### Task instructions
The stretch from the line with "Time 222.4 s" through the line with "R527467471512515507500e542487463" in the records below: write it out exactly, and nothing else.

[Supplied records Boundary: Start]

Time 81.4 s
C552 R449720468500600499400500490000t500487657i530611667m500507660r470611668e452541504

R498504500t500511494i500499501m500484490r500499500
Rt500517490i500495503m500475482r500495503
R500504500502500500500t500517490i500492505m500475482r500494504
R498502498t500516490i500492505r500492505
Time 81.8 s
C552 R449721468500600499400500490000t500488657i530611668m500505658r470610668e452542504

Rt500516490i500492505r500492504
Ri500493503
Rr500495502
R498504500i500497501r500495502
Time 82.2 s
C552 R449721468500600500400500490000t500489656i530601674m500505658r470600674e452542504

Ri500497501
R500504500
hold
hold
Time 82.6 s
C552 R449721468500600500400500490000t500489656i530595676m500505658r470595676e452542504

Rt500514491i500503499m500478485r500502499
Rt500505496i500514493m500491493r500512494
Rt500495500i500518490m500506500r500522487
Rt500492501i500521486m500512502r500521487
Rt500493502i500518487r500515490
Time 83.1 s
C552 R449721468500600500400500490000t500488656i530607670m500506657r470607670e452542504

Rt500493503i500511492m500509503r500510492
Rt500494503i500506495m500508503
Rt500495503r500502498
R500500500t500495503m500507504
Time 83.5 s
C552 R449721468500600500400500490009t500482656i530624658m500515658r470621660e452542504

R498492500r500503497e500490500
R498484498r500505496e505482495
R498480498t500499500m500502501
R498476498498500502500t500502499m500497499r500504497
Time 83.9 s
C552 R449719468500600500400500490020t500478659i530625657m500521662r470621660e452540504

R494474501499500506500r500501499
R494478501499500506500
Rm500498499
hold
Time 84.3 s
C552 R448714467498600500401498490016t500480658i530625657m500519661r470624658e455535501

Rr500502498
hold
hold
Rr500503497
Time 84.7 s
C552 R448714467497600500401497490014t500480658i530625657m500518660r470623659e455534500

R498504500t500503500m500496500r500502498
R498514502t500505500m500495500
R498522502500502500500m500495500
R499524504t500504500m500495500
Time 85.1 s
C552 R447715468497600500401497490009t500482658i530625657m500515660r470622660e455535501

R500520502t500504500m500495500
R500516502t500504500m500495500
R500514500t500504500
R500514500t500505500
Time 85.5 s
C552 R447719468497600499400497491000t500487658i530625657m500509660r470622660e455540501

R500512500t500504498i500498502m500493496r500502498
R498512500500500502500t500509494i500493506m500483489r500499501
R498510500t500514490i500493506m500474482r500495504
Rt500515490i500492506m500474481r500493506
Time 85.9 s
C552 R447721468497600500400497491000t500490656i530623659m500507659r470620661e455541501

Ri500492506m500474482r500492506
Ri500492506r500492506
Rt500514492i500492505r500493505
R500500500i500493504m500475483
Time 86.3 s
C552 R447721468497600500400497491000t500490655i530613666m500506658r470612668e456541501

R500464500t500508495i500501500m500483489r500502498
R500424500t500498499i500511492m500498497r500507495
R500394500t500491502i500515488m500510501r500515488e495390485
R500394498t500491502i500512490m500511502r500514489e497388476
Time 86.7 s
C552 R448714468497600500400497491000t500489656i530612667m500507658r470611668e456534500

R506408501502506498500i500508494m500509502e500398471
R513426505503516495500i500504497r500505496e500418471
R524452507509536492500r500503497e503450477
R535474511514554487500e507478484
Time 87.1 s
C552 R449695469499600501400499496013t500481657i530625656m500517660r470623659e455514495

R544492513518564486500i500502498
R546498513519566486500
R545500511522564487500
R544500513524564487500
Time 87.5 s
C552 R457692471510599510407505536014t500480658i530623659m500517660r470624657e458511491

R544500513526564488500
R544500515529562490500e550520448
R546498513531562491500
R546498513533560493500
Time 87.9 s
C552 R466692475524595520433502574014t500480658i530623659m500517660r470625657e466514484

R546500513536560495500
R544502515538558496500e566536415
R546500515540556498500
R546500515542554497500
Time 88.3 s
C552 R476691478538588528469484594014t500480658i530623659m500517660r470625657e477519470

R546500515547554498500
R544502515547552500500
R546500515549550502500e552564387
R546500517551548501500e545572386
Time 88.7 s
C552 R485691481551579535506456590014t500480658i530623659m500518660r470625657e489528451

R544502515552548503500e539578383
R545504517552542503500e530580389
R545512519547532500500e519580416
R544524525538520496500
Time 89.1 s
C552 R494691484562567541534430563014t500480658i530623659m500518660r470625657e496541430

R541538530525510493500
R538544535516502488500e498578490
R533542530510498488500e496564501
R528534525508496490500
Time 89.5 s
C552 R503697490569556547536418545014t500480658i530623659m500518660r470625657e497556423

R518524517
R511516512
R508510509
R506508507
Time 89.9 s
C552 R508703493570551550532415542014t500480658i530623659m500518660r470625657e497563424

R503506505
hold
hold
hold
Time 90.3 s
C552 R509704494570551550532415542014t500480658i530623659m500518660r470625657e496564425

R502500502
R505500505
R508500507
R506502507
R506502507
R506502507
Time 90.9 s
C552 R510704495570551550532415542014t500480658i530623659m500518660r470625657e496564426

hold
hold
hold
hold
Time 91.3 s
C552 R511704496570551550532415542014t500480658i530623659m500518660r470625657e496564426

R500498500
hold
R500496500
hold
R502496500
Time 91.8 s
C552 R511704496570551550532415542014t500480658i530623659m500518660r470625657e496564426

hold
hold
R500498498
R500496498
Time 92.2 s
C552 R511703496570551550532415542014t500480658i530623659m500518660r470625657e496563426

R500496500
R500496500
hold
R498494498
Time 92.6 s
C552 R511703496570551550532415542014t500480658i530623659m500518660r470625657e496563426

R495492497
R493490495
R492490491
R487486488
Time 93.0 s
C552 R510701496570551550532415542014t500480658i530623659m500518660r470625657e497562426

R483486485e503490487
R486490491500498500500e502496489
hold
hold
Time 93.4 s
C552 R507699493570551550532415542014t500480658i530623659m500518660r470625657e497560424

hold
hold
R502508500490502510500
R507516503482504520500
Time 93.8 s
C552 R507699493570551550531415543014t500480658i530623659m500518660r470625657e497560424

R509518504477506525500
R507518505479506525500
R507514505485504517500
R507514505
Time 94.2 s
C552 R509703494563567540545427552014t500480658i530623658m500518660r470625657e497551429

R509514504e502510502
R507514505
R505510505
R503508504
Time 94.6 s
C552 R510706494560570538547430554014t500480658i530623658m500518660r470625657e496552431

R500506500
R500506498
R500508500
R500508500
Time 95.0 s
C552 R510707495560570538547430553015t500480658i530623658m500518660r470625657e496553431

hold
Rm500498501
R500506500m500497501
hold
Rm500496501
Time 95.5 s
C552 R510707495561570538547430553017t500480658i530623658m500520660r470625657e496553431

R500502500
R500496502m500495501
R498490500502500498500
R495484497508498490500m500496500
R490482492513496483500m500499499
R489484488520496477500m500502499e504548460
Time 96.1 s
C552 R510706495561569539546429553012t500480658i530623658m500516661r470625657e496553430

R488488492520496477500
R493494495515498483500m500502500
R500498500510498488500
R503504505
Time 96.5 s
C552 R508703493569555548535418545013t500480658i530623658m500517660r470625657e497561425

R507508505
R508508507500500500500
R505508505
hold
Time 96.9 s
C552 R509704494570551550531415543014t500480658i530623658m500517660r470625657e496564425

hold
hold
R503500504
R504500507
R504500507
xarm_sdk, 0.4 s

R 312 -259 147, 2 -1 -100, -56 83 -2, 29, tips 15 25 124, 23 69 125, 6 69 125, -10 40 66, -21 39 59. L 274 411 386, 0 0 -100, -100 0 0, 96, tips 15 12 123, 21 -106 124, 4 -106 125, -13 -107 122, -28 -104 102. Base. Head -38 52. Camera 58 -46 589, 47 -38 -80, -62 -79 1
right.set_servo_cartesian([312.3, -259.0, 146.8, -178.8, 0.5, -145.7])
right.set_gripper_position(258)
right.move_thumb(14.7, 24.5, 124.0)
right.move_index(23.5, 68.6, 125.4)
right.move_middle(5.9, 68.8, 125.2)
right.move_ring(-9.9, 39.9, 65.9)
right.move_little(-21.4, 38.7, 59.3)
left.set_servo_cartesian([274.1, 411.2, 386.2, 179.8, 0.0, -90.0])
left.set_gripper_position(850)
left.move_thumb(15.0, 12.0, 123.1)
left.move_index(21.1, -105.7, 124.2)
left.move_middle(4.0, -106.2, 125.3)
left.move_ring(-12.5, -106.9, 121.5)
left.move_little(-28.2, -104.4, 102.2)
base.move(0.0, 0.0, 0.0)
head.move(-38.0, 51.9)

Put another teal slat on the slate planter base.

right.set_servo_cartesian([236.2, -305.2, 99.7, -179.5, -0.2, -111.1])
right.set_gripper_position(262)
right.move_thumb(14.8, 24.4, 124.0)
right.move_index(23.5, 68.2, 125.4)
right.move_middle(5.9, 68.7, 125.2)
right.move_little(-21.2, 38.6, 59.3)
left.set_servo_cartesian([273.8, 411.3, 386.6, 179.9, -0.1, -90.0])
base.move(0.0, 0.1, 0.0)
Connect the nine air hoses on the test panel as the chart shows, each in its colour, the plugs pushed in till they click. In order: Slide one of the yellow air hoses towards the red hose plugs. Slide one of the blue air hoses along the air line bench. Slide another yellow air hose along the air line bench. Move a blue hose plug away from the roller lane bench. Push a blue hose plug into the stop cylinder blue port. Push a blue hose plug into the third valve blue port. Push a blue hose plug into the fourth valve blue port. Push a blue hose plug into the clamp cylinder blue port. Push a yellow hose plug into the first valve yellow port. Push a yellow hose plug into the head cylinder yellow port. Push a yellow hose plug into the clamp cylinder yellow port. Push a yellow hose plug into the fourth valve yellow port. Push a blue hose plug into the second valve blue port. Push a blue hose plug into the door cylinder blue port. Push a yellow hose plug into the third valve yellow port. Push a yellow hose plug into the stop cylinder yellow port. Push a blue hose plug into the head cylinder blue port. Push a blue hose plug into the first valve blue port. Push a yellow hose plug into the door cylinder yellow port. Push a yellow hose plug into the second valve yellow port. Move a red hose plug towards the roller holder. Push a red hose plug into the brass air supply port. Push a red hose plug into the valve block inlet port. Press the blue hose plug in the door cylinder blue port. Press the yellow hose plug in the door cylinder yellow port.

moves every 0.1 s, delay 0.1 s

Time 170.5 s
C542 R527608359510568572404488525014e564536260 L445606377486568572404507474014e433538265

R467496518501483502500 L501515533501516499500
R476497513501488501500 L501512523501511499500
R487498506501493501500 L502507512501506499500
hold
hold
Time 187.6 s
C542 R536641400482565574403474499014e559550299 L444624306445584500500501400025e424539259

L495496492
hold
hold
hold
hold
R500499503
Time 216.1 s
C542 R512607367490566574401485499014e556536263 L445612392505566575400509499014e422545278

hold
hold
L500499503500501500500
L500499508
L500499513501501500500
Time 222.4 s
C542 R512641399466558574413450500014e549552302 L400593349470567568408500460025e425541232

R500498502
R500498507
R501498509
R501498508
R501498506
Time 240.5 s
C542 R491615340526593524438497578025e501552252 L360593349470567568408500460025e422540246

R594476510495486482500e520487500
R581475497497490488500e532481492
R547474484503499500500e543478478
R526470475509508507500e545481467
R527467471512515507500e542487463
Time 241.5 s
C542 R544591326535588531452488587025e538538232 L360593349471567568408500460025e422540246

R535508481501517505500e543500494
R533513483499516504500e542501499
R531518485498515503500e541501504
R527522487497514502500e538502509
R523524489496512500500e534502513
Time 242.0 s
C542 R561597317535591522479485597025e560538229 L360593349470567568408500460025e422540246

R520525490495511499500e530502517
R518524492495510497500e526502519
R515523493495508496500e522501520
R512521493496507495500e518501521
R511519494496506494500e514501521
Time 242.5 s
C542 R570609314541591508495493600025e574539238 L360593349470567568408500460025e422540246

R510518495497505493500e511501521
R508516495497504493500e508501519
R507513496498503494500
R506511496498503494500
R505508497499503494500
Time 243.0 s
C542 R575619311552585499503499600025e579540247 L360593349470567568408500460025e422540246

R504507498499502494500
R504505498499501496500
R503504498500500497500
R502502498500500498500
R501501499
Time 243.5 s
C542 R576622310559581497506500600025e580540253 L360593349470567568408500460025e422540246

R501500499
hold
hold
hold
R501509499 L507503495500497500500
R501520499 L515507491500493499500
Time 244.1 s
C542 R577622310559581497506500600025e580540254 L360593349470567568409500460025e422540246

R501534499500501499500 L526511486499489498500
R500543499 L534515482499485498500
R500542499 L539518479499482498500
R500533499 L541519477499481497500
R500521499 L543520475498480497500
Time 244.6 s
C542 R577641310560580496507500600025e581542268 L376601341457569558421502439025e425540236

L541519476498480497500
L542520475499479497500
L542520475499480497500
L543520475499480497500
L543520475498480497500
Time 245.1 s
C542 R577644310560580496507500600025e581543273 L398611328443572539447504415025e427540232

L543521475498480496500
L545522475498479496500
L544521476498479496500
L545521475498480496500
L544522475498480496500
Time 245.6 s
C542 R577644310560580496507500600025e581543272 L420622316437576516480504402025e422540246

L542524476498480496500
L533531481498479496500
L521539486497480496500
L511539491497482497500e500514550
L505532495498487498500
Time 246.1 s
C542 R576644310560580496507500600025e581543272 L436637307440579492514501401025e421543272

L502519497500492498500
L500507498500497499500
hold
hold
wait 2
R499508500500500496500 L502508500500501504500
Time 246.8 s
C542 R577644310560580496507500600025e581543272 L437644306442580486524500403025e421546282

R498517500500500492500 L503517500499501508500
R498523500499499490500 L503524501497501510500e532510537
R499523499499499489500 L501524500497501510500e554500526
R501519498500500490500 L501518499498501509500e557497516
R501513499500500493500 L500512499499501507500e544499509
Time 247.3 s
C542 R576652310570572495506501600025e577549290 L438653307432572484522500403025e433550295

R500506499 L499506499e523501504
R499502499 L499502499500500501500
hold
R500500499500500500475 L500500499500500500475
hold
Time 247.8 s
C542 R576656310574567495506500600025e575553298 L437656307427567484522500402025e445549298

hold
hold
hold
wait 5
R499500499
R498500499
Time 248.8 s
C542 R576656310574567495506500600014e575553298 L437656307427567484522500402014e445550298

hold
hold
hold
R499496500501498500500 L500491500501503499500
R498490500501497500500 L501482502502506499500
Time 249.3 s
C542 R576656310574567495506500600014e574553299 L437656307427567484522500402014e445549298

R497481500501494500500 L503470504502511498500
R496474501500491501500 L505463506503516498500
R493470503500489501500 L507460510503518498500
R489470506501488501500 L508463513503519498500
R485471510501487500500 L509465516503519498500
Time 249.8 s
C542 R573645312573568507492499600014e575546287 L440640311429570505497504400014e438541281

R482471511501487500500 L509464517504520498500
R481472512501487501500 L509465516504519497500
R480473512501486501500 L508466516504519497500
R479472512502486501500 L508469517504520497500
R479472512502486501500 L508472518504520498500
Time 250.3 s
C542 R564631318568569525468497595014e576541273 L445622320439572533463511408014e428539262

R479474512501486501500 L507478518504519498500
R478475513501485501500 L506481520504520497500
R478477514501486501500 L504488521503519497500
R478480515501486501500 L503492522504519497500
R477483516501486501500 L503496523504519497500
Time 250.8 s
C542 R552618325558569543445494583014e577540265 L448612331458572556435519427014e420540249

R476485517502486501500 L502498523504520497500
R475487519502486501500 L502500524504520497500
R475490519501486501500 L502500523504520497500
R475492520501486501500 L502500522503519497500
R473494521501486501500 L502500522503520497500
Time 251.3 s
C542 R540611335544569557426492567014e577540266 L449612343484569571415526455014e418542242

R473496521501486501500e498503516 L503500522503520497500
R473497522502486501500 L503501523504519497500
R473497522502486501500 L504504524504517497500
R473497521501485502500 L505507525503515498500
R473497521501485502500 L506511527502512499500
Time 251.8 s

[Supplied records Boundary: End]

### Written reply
Time 222.4 s
C542 R512641399466558574413450500014e549552302 L400593349470567568408500460025e425541232

R500498502
R500498507
R501498509
R501498508
R501498506
Time 240.5 s
C542 R491615340526593524438497578025e501552252 L360593349470567568408500460025e422540246

R594476510495486482500e520487500
R581475497497490488500e532481492
R547474484503499500500e543478478
R526470475509508507500e545481467
R527467471512515507500e542487463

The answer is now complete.